One of the most exciting new drugs to reach human clinical trials, one that blocks the corticotrophin releasing factor-1 (CRF1) receptor, did not work in a large clinical trial sponsored by Pfizer Pharmaceuticals. Is it time to abandon CRF1 antagonists as antidepressants or should we revisit these agents from a new perspective? It is in this context that a new paper by Alexandre Surget and colleagues, scheduled for publication in the August 15th issue of Biological Psychiatry, is particularly interesting.

Through prior work, it has been shown that the ability to reverse the stress-related disruption of hippocampal neurogenesis, the ability of the brain to make new nerve cells in adulthood, was important to the actions of our available antidepressant medications.

In this new study, the researchers affirm the prior findings, but suggest that two experimental approaches to the treatment of depression, blockade of the CRF1 receptor or the vasopressin-1B (V1B) receptor, retain their efficacy in reversing the impact of stress on behavior even when neurogenesis is disrupted. Catherine Belzung, Ph.D., corresponding author on this article, further explains that "we now report evidence that restoration of the functioning of the stress axis may be the key to how these new antidepressant approaches might work."

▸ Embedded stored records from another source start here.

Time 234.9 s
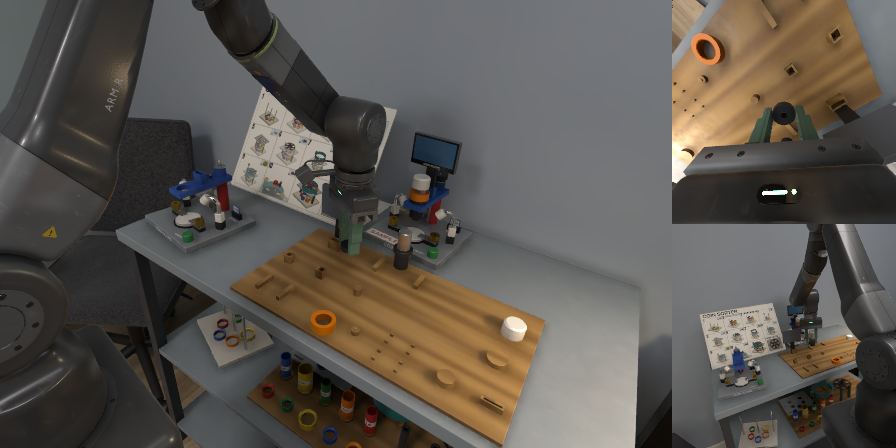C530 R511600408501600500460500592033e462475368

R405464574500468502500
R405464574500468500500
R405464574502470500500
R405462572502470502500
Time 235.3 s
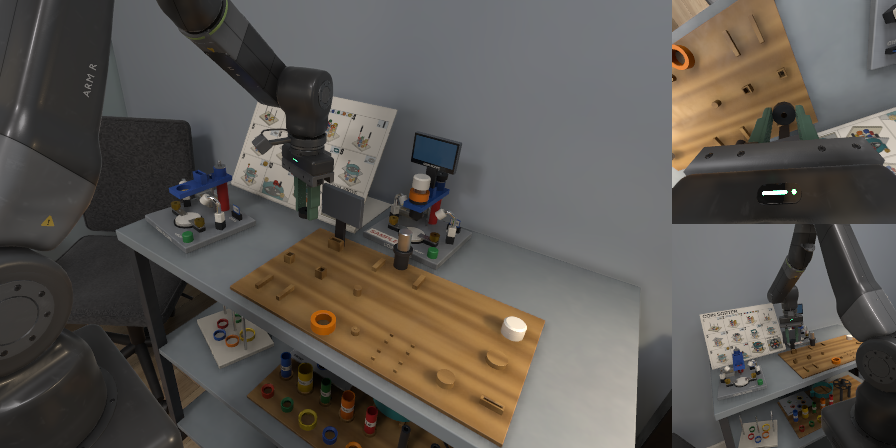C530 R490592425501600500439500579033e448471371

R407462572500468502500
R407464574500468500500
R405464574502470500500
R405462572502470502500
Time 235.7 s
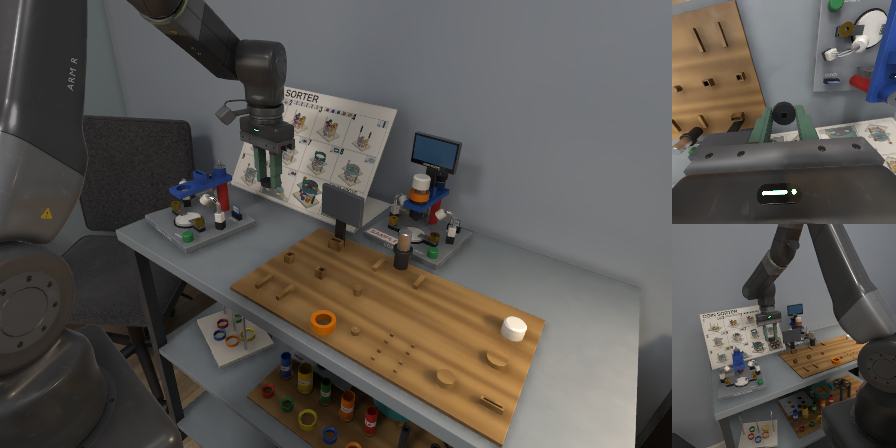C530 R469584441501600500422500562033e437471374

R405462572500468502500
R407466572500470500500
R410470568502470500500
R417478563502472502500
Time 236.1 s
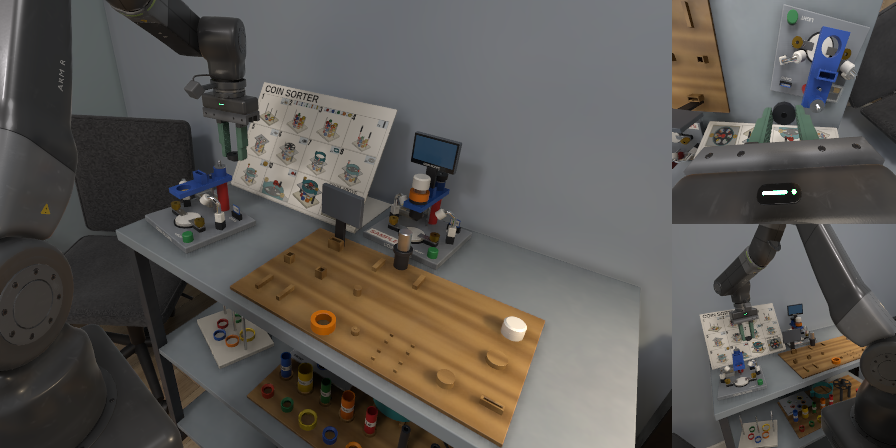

How can one reconcile these interesting research findings in animals with the lack of antidepressant efficacy of a CRF1 receptor antagonist in the Pfizer study? Is this approach simply ineffective in humans or might there be subgroups of patients who might be more likely to respond to a CRF1 antagonist? The Surget et al. data raise the possibility that CRF1 receptor antagonists might be effective in treating stress-related behavioral disturbances even in a context where other antidepressants do not work, perhaps due to disruption of neurogenesis. John H. Krystal, M.D., Editor of Biological Psychiatry and affiliated with both Yale University School of Medicine and the VA Connecticut Healthcare System, comments: "These findings lend weight to the hope that CRF1 antagonists might play a role in the treatment of antidepressant-resistant symptoms of depression or posttraumatic stress disorder. If so, CRF1 antagonists could fulfill an important unmet need." He adds that "we do not need another Prozac, but we urgently need to find ways to help the large number of patients who fail to respond adequately to our available treatments."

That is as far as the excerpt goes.